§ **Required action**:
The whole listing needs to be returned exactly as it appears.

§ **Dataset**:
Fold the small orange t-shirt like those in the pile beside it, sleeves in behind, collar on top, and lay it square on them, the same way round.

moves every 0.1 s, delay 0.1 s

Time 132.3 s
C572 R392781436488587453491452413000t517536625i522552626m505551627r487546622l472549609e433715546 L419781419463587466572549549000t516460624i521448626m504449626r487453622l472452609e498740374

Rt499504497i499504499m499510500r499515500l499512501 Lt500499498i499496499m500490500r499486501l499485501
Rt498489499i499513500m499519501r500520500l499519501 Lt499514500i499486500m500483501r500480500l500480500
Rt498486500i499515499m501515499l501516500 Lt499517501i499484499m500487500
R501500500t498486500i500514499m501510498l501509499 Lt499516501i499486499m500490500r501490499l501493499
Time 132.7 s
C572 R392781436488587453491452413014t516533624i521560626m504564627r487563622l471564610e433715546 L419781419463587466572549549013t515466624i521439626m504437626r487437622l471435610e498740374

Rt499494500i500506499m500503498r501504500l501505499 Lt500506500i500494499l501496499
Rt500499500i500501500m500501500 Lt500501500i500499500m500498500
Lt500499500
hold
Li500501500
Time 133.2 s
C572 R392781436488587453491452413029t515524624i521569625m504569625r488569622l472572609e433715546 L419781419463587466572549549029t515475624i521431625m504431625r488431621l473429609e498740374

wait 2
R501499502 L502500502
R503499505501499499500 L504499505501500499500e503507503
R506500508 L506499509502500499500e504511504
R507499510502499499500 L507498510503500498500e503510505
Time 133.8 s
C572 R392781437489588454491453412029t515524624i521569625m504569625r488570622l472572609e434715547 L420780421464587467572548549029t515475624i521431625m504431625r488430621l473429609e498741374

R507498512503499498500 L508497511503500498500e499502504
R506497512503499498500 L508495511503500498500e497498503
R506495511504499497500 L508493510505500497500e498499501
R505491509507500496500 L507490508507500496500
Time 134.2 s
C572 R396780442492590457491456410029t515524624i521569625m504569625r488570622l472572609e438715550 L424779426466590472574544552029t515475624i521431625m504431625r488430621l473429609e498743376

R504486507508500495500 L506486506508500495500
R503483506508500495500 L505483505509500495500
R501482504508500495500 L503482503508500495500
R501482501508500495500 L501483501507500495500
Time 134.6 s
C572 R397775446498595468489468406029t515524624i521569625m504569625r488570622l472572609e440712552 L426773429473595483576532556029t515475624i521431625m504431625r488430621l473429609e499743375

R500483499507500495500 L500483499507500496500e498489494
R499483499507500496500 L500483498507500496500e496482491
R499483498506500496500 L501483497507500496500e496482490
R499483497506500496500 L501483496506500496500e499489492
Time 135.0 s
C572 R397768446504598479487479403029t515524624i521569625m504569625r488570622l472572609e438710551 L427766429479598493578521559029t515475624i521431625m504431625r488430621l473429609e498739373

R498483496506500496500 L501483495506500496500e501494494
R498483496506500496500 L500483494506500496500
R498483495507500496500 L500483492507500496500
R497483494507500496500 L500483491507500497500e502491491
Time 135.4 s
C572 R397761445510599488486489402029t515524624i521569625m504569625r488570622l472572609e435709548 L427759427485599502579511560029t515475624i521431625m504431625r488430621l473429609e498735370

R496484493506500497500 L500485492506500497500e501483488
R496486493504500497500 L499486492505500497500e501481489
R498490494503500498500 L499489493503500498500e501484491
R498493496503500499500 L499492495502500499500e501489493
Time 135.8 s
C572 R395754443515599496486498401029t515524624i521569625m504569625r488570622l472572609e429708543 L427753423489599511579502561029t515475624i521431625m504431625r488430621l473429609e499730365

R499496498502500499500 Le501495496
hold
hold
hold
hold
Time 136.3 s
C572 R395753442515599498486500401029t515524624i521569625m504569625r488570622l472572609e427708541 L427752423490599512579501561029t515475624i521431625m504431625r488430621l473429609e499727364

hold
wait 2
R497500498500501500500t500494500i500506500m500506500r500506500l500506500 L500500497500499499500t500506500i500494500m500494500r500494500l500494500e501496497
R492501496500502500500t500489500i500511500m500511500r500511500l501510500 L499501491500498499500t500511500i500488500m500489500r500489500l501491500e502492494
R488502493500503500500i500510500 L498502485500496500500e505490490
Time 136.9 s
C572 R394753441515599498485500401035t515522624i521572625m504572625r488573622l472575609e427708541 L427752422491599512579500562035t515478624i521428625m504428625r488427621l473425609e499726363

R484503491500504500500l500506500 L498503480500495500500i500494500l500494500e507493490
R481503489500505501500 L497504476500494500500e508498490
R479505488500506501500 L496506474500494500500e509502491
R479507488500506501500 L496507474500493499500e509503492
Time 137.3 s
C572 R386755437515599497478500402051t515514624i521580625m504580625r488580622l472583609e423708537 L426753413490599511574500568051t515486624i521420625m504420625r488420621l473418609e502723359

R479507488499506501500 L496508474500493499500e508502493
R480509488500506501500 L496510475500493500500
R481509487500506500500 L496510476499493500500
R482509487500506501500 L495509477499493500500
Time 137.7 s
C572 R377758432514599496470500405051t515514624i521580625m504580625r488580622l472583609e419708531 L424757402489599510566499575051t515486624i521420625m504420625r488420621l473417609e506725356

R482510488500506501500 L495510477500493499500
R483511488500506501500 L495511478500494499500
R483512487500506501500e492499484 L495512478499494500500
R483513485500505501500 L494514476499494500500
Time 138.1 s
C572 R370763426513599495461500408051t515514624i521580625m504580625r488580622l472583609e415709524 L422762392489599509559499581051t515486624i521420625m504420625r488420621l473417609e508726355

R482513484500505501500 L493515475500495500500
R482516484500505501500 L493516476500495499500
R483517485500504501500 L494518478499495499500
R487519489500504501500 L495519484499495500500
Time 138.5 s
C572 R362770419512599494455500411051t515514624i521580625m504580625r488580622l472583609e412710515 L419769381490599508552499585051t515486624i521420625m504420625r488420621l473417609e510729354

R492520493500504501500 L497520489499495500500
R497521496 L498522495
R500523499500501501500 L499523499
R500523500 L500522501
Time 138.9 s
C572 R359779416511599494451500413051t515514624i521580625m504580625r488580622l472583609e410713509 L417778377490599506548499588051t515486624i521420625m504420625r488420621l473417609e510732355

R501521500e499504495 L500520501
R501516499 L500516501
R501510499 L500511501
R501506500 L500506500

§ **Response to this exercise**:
Fold the small orange t-shirt like those in the pile beside it, sleeves in behind, collar on top, and lay it square on them, the same way round.

moves every 0.1 s, delay 0.1 s

Time 132.3 s
C572 R392781436488587453491452413000t517536625i522552626m505551627r487546622l472549609e433715546 L419781419463587466572549549000t516460624i521448626m504449626r487453622l472452609e498740374

Rt499504497i499504499m499510500r499515500l499512501 Lt500499498i499496499m500490500r499486501l499485501
Rt498489499i499513500m499519501r500520500l499519501 Lt499514500i499486500m500483501r500480500l500480500
Rt498486500i499515499m501515499l501516500 Lt499517501i499484499m500487500
R501500500t498486500i500514499m501510498l501509499 Lt499516501i499486499m500490500r501490499l501493499
Time 132.7 s
C572 R392781436488587453491452413014t516533624i521560626m504564627r487563622l471564610e433715546 L419781419463587466572549549013t515466624i521439626m504437626r487437622l471435610e498740374

Rt499494500i500506499m500503498r501504500l501505499 Lt500506500i500494499l501496499
Rt500499500i500501500m500501500 Lt500501500i500499500m500498500
Lt500499500
hold
Li500501500
Time 133.2 s
C572 R392781436488587453491452413029t515524624i521569625m504569625r488569622l472572609e433715546 L419781419463587466572549549029t515475624i521431625m504431625r488431621l473429609e498740374

wait 2
R501499502 L502500502
R503499505501499499500 L504499505501500499500e503507503
R506500508 L506499509502500499500e504511504
R507499510502499499500 L507498510503500498500e503510505
Time 133.8 s
C572 R392781437489588454491453412029t515524624i521569625m504569625r488570622l472572609e434715547 L420780421464587467572548549029t515475624i521431625m504431625r488430621l473429609e498741374

R507498512503499498500 L508497511503500498500e499502504
R506497512503499498500 L508495511503500498500e497498503
R506495511504499497500 L508493510505500497500e498499501
R505491509507500496500 L507490508507500496500
Time 134.2 s
C572 R396780442492590457491456410029t515524624i521569625m504569625r488570622l472572609e438715550 L424779426466590472574544552029t515475624i521431625m504431625r488430621l473429609e498743376

R504486507508500495500 L506486506508500495500
R503483506508500495500 L505483505509500495500
R501482504508500495500 L503482503508500495500
R501482501508500495500 L501483501507500495500
Time 134.6 s
C572 R397775446498595468489468406029t515524624i521569625m504569625r488570622l472572609e440712552 L426773429473595483576532556029t515475624i521431625m504431625r488430621l473429609e499743375

R500483499507500495500 L500483499507500496500e498489494
R499483499507500496500 L500483498507500496500e496482491
R499483498506500496500 L501483497507500496500e496482490
R499483497506500496500 L501483496506500496500e499489492
Time 135.0 s
C572 R397768446504598479487479403029t515524624i521569625m504569625r488570622l472572609e438710551 L427766429479598493578521559029t515475624i521431625m504431625r488430621l473429609e498739373

R498483496506500496500 L501483495506500496500e501494494
R498483496506500496500 L500483494506500496500
R498483495507500496500 L500483492507500496500
R497483494507500496500 L500483491507500497500e502491491
Time 135.4 s
C572 R397761445510599488486489402029t515524624i521569625m504569625r488570622l472572609e435709548 L427759427485599502579511560029t515475624i521431625m504431625r488430621l473429609e498735370

R496484493506500497500 L500485492506500497500e501483488
R496486493504500497500 L499486492505500497500e501481489
R498490494503500498500 L499489493503500498500e501484491
R498493496503500499500 L499492495502500499500e501489493
Time 135.8 s
C572 R395754443515599496486498401029t515524624i521569625m504569625r488570622l472572609e429708543 L427753423489599511579502561029t515475624i521431625m504431625r488430621l473429609e499730365

R499496498502500499500 Le501495496
hold
hold
hold
hold
Time 136.3 s
C572 R395753442515599498486500401029t515524624i521569625m504569625r488570622l472572609e427708541 L427752423490599512579501561029t515475624i521431625m504431625r488430621l473429609e499727364

hold
wait 2
R497500498500501500500t500494500i500506500m500506500r500506500l500506500 L500500497500499499500t500506500i500494500m500494500r500494500l500494500e501496497
R492501496500502500500t500489500i500511500m500511500r500511500l501510500 L499501491500498499500t500511500i500488500m500489500r500489500l501491500e502492494
R488502493500503500500i500510500 L498502485500496500500e505490490
Time 136.9 s
C572 R394753441515599498485500401035t515522624i521572625m504572625r488573622l472575609e427708541 L427752422491599512579500562035t515478624i521428625m504428625r488427621l473425609e499726363

R484503491500504500500l500506500 L498503480500495500500i500494500l500494500e507493490
R481503489500505501500 L497504476500494500500e508498490
R479505488500506501500 L496506474500494500500e509502491
R479507488500506501500 L496507474500493499500e509503492
Time 137.3 s
C572 R386755437515599497478500402051t515514624i521580625m504580625r488580622l472583609e423708537 L426753413490599511574500568051t515486624i521420625m504420625r488420621l473418609e502723359

R479507488499506501500 L496508474500493499500e508502493
R480509488500506501500 L496510475500493500500
R481509487500506500500 L496510476499493500500
R482509487500506501500 L495509477499493500500
Time 137.7 s
C572 R377758432514599496470500405051t515514624i521580625m504580625r488580622l472583609e419708531 L424757402489599510566499575051t515486624i521420625m504420625r488420621l473417609e506725356

R482510488500506501500 L495510477500493499500
R483511488500506501500 L495511478500494499500
R483512487500506501500e492499484 L495512478499494500500
R483513485500505501500 L494514476499494500500
Time 138.1 s
C572 R370763426513599495461500408051t515514624i521580625m504580625r488580622l472583609e415709524 L422762392489599509559499581051t515486624i521420625m504420625r488420621l473417609e508726355

R482513484500505501500 L493515475500495500500
R482516484500505501500 L493516476500495499500
R483517485500504501500 L494518478499495499500
R487519489500504501500 L495519484499495500500
Time 138.5 s
C572 R362770419512599494455500411051t515514624i521580625m504580625r488580622l472583609e412710515 L419769381490599508552499585051t515486624i521420625m504420625r488420621l473417609e510729354

R492520493500504501500 L497520489499495500500
R497521496 L498522495
R500523499500501501500 L499523499
R500523500 L500522501
Time 138.9 s
C572 R359779416511599494451500413051t515514624i521580625m504580625r488580622l472583609e410713509 L417778377490599506548499588051t515486624i521420625m504420625r488420621l473417609e510732355

R501521500e499504495 L500520501
R501516499 L500516501
R501510499 L500511501
R501506500 L500506500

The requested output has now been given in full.